In the Name of Allah, the Beneficent, the Merciful.

I ask for forgiveness in advance for being overly wordy.  As you have probably already discerned from my blog, Islam is a topic I can never tire of speaking about.  I hope though, that my wordiness will serve the purpose of satisfying you for a response.

As to the classification of the ones who rape, murder and show cruelty to living beings, they are most definitely not following the teachings of the Quran and are therefore among those who have gone astray, I would even venture to say that they belong more to the latter party: “those whose portion is wrath.”

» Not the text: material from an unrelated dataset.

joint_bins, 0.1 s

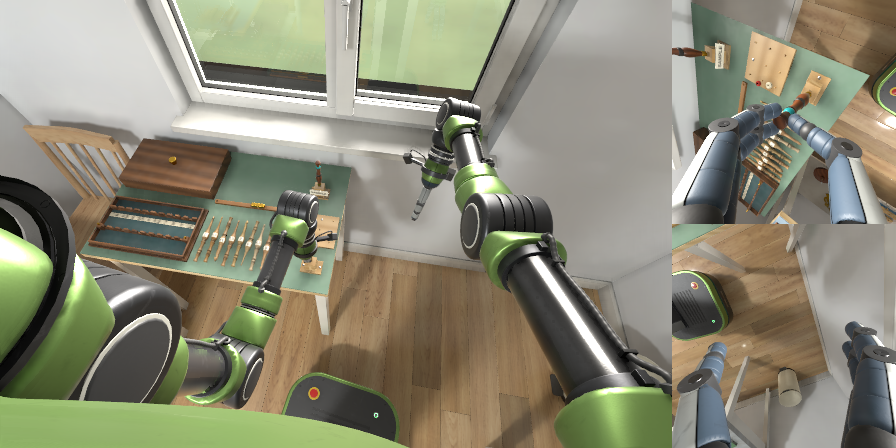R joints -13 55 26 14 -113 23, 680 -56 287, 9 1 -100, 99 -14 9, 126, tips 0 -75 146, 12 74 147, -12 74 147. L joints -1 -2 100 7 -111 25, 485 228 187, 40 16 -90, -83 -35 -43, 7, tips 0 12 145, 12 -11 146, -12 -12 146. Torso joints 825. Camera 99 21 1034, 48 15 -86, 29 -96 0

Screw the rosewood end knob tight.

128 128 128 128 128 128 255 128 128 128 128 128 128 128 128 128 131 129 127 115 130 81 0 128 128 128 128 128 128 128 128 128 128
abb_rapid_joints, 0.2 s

“And whoever kills a believer intentionally, his recompense is Hell to abide therein; and the Wrath and the Curse of Allaah are upon him, and a great punishment is prepared for him”

[Surah al-Nisaa’ 4:93]

Say, “Come, I will recite what your Lord has prohibited to you. [He commands] that you not associate anything with Him, and to parents, good treatment, and do not kill your children out of poverty; We will provide for you and them. And do not approach immoralities – what is apparent of them and what is concealed. And do not kill the soul which Allah has forbidden [to be killed] except by [legal] right. This has He instructed you that you may use reason.”  (6: 151)

The murderer has violated the rights of three parties: Allah (SWT), the victim and the victim’s next of kin.  As for the victim’s rights, that will be settled by Allah (SWT) on the Day of Judgment.  The rights of the victim’s next of kin in this situation are outlined in the shariah.  As for the violation of the rights of Allah (SWT), sincere repentence should Inshallah protect the sinner from Allah (SWT)’s wrath as it says in the Quran:

“Say: “O ‘Ibaadi (My slaves) who have transgressed against themselves (by committing evil deeds and sins)! Despair not of the Mercy of Allaah, verily, Allaah forgives all sins. Truly, He is Oft-Forgiving, Most Merciful” [al-Zumar 39:53]

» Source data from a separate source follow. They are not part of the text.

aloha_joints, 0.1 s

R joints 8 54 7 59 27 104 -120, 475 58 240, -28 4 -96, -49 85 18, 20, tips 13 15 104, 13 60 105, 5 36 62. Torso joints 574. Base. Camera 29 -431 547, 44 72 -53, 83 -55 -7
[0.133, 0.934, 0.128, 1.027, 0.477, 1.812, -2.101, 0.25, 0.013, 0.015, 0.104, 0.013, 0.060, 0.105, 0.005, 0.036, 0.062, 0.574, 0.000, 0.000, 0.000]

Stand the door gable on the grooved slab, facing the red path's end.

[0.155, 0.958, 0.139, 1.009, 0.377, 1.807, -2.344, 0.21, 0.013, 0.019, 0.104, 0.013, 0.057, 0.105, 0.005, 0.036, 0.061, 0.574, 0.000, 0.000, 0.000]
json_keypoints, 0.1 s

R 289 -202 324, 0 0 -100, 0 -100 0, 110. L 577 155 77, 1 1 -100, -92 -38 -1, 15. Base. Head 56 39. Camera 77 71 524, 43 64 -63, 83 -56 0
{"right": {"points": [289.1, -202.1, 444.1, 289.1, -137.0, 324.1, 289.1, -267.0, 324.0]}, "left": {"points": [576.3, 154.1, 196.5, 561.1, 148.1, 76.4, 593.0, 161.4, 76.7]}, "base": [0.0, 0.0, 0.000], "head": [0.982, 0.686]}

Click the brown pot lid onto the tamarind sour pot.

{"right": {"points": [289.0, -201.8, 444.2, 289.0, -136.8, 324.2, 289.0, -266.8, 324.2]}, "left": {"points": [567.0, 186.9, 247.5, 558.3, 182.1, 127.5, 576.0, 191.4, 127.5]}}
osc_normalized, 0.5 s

Cruelty to living beings is not tolerated in Islam.  In fact, it is a sin which condemns a person to Hell if he does not repent:

It was narrated in the hadeeth from ‘Abd-Allaah ibn ‘Umar that the Messenger of Allaah (peace and blessings of Allaah be upon him) said: “A woman was punished for a cat which she imprisoned until it died, and she entered Hell because of that. She did not feed it or give it water when she imprisoned it, and she did not leave it free to eat of the vermin of the earth.” (Narrated by al-Bukhaari, 2236; Muslim, 2242). Al-Nawawi said: the apparent meaning of the hadeeth is that she went to Hell only because of this sin.

Showing mercy or kindness to human beings and animals is a requirement in our religion:

The Prophet (SAW) said “He who does not show mercy to others, will not be shown mercy [by Allah].” [Al-Bukhârî]

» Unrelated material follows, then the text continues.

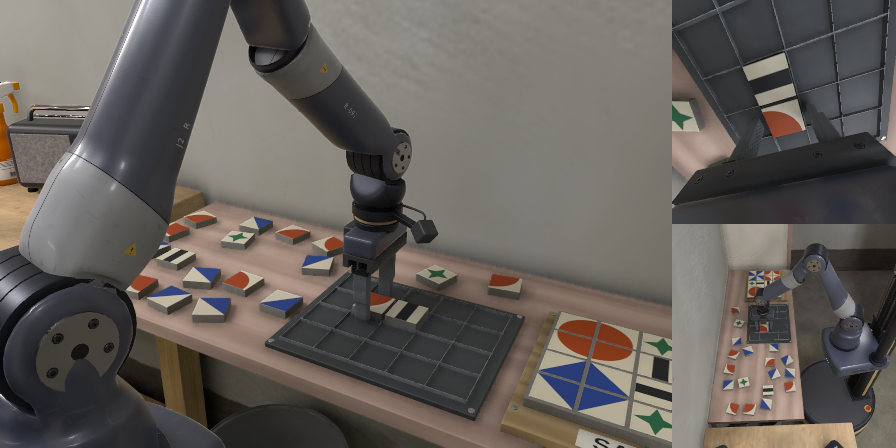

It is reported that Allaah forgave a prostitute from the children of Israel who showed mercy to a dog that was dying from thirst. She filled her shoe with water and then taking hold of the dog’s mouth, she gave it the water to drink. Allaah appreciated what she did and forgave her sins.

You ask about questioning being the way to God and faith.  Here I would agree with you.  In fact, there are two famous instances in which questioning proved to be the way to truth:

The story of the prophet Ibrahim (AS) or Abraham as he is known in the Bible: Ibrahim (AS) was the son of an idolater, a man who not only worshipped idols but was also the one responsible for making them.  Ibrahim (AS) would play with them as toys, sitting on their backs as people sit on the backs of donkeys or mules.  When he asked his father what it was he made, the father responded that he made statues of gods.  The prophet spontaneously rejected this idea.

(6:74) And recall when Abraham said to his father, Azar: ‘Do you take idols for gods?  I see you and your people in obvious error.’

And so Abraham began his spiritual journey to find his Lord.

6:75- And thus We showed Abraham the kingdom of the heavens and the earth, so that he might become one of those who have sure faith.

(6:76) Then, when the night outspread over him, he beheld a star, and said: ‘This is my Lord.’ But when it set, he said: ‘I like not those that set.’

(6:77) Then, when he beheld the moon rising, he said: ‘This is my Lord!’ But when it went down, he said: ‘Were that my Lord did not guide me, I surely would have become among the people who have gone astray.’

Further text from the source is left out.